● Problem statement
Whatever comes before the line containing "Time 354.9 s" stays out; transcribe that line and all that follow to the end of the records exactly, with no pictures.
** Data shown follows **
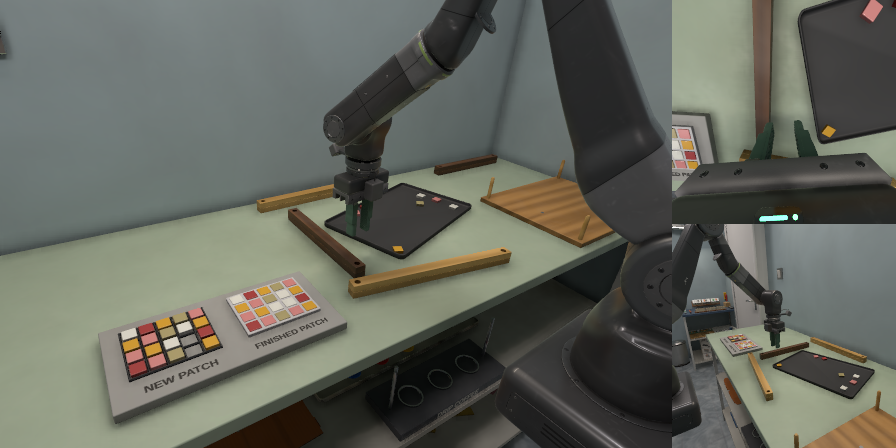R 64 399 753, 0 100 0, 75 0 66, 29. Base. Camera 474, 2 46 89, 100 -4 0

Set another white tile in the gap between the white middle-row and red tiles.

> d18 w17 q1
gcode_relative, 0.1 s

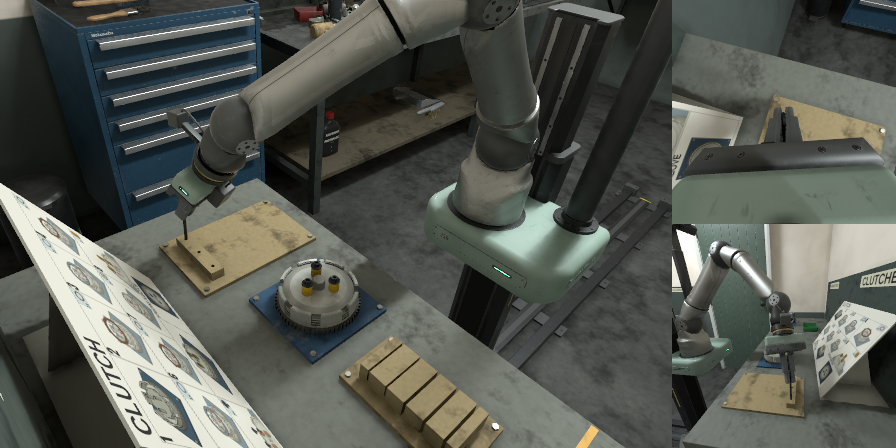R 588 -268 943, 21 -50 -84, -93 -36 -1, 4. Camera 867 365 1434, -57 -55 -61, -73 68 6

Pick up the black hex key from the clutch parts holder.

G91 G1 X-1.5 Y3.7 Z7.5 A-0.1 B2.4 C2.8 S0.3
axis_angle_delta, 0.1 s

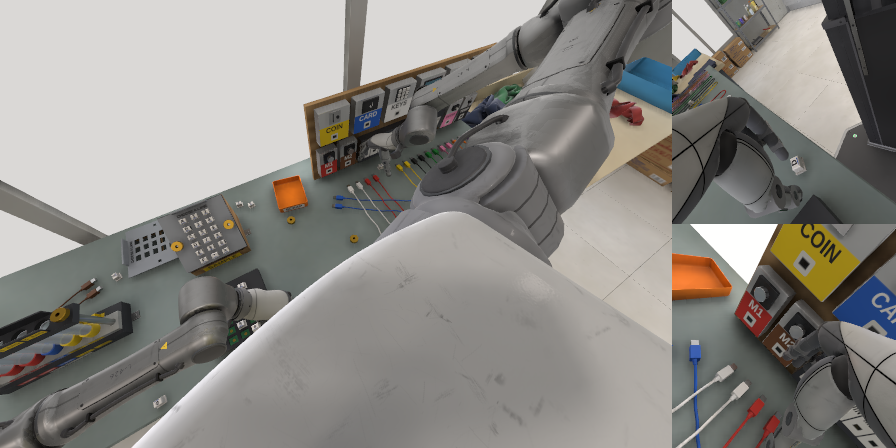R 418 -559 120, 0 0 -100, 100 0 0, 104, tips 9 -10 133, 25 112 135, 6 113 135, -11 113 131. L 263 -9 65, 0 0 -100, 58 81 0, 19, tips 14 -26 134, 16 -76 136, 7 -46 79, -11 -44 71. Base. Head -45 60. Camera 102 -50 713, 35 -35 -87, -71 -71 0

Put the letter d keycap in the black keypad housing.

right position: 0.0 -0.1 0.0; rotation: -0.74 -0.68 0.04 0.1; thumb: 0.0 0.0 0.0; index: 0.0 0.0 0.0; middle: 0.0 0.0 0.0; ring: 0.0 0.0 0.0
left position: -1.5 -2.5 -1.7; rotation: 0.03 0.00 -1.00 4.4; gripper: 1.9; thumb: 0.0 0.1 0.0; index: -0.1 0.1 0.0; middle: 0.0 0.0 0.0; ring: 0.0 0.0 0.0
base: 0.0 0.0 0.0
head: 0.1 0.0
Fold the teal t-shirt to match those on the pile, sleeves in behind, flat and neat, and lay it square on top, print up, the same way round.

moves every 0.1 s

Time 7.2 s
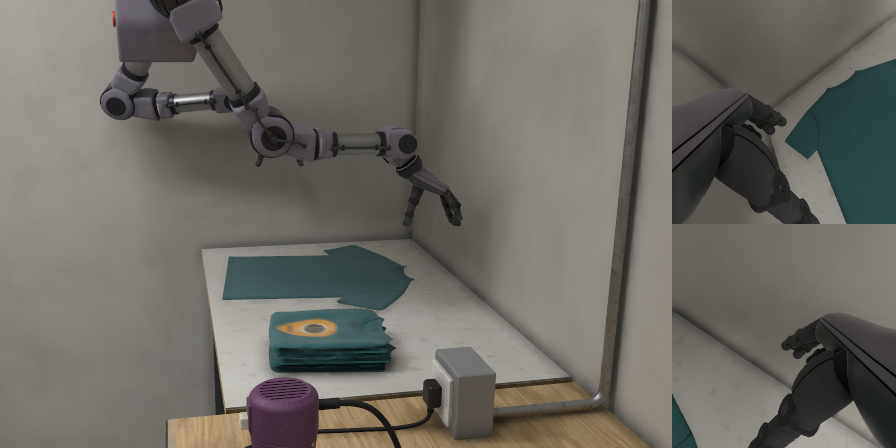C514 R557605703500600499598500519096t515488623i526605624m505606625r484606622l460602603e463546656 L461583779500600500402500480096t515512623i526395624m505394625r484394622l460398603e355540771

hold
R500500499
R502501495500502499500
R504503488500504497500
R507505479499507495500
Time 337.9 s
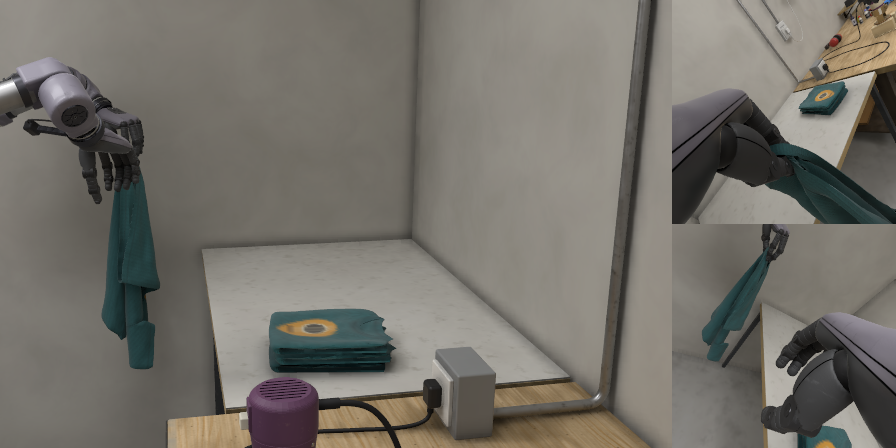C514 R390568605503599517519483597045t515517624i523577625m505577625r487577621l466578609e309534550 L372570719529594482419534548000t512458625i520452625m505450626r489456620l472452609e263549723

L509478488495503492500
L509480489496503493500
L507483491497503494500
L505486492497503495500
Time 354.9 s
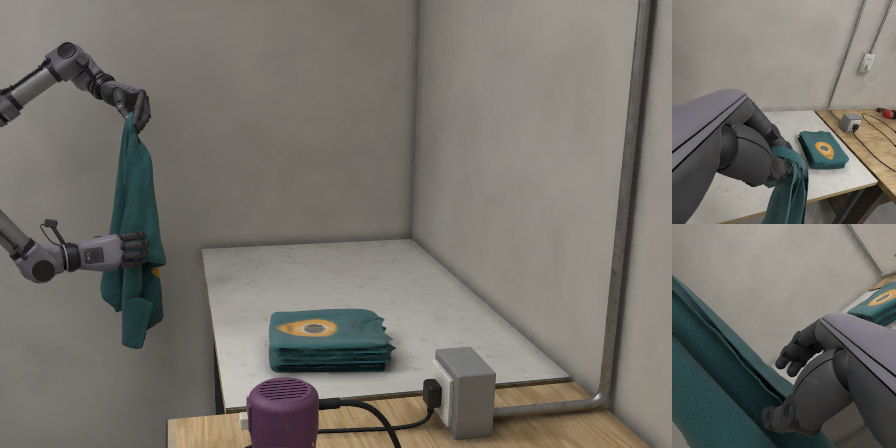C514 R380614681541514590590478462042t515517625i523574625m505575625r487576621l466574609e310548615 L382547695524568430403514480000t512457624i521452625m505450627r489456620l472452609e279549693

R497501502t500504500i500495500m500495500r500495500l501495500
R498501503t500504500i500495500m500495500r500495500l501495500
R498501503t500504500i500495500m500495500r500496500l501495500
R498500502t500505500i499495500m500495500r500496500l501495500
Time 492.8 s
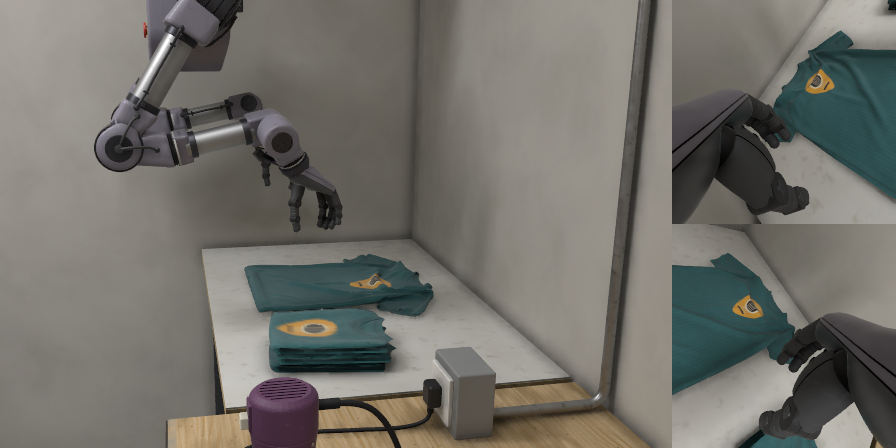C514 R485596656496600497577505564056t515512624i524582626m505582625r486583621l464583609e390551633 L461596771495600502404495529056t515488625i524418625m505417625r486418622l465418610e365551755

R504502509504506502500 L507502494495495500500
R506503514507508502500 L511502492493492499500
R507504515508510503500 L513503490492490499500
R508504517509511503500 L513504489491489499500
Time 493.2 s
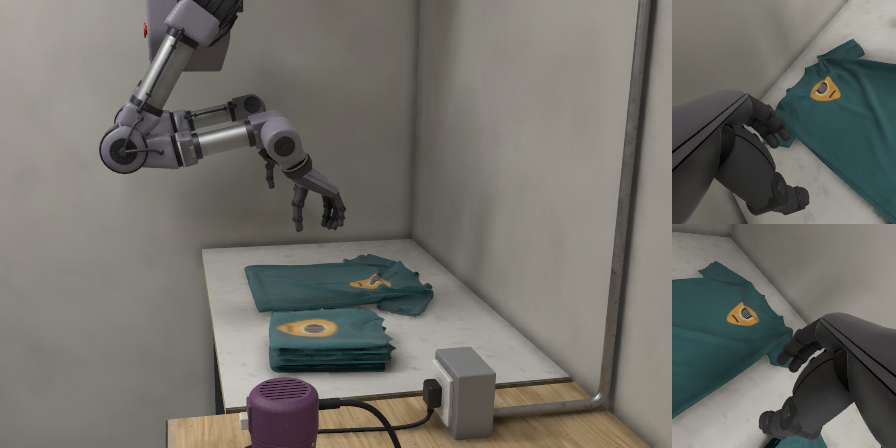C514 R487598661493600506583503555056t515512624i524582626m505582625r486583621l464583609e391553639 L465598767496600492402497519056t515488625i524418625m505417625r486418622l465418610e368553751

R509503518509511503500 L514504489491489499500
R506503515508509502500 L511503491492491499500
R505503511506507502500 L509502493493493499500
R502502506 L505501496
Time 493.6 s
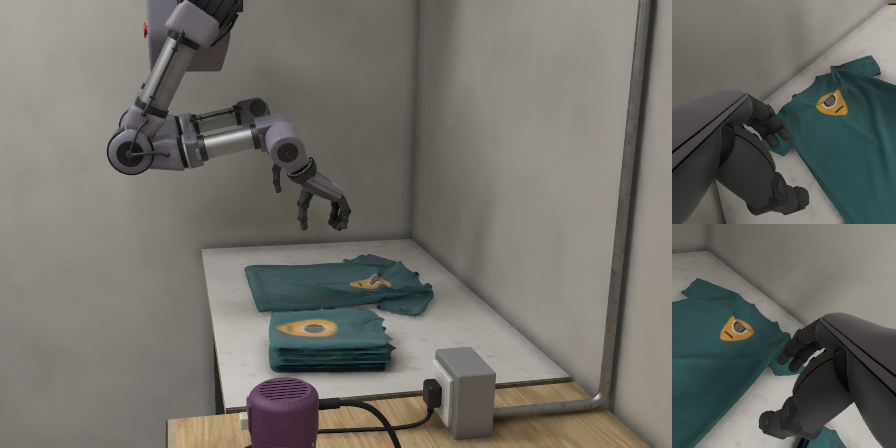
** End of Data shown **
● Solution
Time 354.9 s
C514 R380614681541514590590478462042t515517625i523574625m505575625r487576621l466574609e310548615 L382547695524568430403514480000t512457624i521452625m505450627r489456620l472452609e279549693

R497501502t500504500i500495500m500495500r500495500l501495500
R498501503t500504500i500495500m500495500r500495500l501495500
R498501503t500504500i500495500m500495500r500496500l501495500
R498500502t500505500i499495500m500495500r500496500l501495500
Time 492.8 s
C514 R485596656496600497577505564056t515512624i524582626m505582625r486583621l464583609e390551633 L461596771495600502404495529056t515488625i524418625m505417625r486418622l465418610e365551755

R504502509504506502500 L507502494495495500500
R506503514507508502500 L511502492493492499500
R507504515508510503500 L513503490492490499500
R508504517509511503500 L513504489491489499500
Time 493.2 s
C514 R487598661493600506583503555056t515512624i524582626m505582625r486583621l464583609e391553639 L465598767496600492402497519056t515488625i524418625m505417625r486418622l465418610e368553751

R509503518509511503500 L514504489491489499500
R506503515508509502500 L511503491492491499500
R505503511506507502500 L509502493493493499500
R502502506 L505501496
Time 493.6 s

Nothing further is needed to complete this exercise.